Rate equations are non-autonomous differential equations due to the presence of the excitation term. It appears only in the equation for carrier density dynamics, what means that vertical components of the vectors on the phase plane remain unchanged for different currents. In (1a), the excitation term acts as a constant component and the shape of the vector field for horizontal component does not depend on the actual current value. As the current increases, the vector magnitude will change equally for the whole plane and the whole function will move towards higher values. Therefore, any isocline on the contour plot in Fig. 2(a) is a nullcline for a specific current. This remark is helpful to imagine the vector field for various currents and has a huge implication in practical applications of the phase plane analysis.

Physical interpretation

All previous considerations have neglected the physical context of the dynamic system. The mentioned properties of the vector field on the phase plane are a result of a structure of the assumed mathematical model. However, it is crucial to note that the outcomes obtained hold a direct correlation with physical phenomena occurring in the semiconductor laser.

Analysing the vector fields of each component separetly provides information on the state variables dynamics. The 𝑁-nullcline locates the points where driving current balances the carrier loss due to a stimulated and spontaneous emission. The impact of the light emission phenomena grows for higher carrier concentrations, i.e., on the right side of the Fig. 3(a), leading to the higher energy level depopulation.
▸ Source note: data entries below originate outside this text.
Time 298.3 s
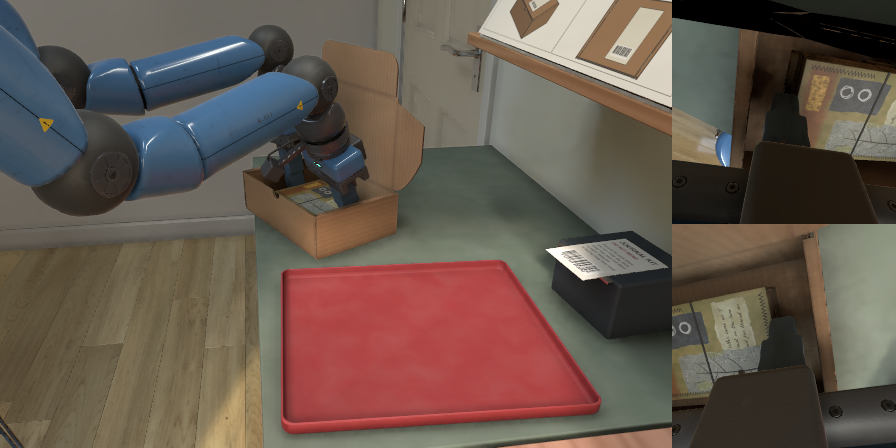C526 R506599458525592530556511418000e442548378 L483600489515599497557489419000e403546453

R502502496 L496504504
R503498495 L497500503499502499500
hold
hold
The shape of the 𝑁-nullcline will change with the current, as noted in the remark. Since the current can only take positive values, the 𝑁-nullcline associated with no net current represents the isocline that intersects the coordinate system origin. For higher excitation values, the nullcline will shift to the right side of the plane, as shown in Fig. 4(a). Generally, it has a hyperbolic shape; however, for a specific excitation, the nullcline will become a vertical line. This occurs when the current is high enough to compensate the spontaneous emission and maintains the carrier density at medium transparency 𝑁_tr . Under these conditions, the resultant gain of the medium is zero, photons do not interact with carriers, and the carrier density remains constant, regardless of the actual photon density. It is noteworthy that this vertical line also serves as an asymptote for all isoclines on the plane.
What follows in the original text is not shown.